Como já dissemos anteriormente, a punição com os ratos incita o erotismo anal do paciente, que desempenhou um papel importante durante a sua infância e se manteve ativo por muito tempo. É possível observar que a ideia do castigo com os ratos evoca um

conjunto de recordações em Ernest, atribuindo aos ratos uma diversidade de significados simbólicos, dentre os quais podemos citar a conexão entre a palavra ratos (ratten) com prestações (raten), fazendo com que os ratos adquirissem o significado de dinheiro, ao ponto do paciente criar uma moeda-rato, expressada por ele através de uma equivalência: ‘tantos florins, tantos ratos’. O caráter monetário dos ratos se fortaleceu com o pedido do capitão mediante outra ponte verbal, spielratte (rato-de-jogo), que remetia a dívida contraída por seu pai no jogo. Vemos também uma associação entre ratos e pênis, pois assim como um rato transmite doenças, um pênis transmite sífilis, doença que provocava verdadeiro pavor em Ernest por ocultar todos os tipos de dúvidas sobre a vida que o pai levou durante o tempo de serviço militar. Por fim, temos a vinculação entre ratos e crianças, tendo em vista que a noção acerca dos ratos está relacionada com o fato de que estes possuem dentes afiados, que os ajudam a roer e morder, além de serem devoradores e sujos, exatamente como o paciente quando era criança, “um sujeitinho asqueroso e sujo, sempre pronto a morder as pessoas quando enfurecido, e fora assustadoramente punido por tê-lo feito” (FREUD, 1909/1996, p. 188).

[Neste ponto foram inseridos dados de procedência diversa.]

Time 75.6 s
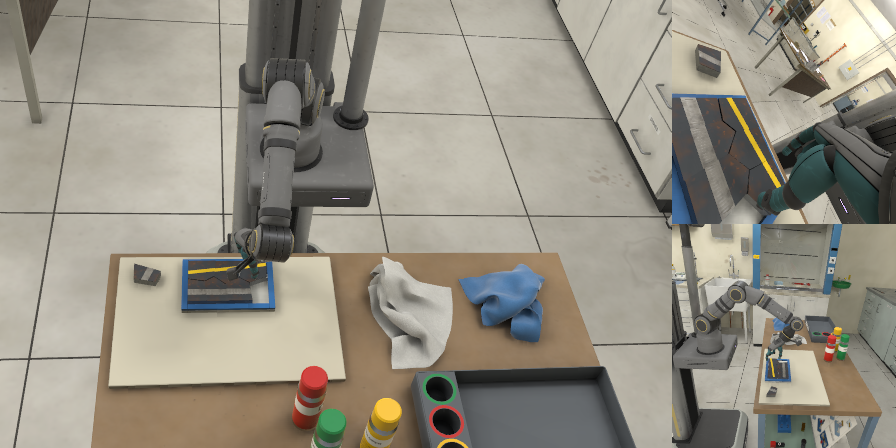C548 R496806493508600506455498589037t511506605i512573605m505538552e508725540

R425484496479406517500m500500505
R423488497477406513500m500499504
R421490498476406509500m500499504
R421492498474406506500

Nós podemos observar a partir desse deslocamento metonímico que o obsessivo apresenta um dialeto próprio. Se a dissolução da ideia dos ratos nos mostra uma relação peculiar do obsessivo com a linguagem, a situação em que Ernest é punido pelo pai resultando no vaticínio ‘ou será um grande homem, ou um grande criminoso’ nos revela que o obsessivo crê na palavra, na força da palavra, no poder desta, fazendo da palavra a sua religião particular.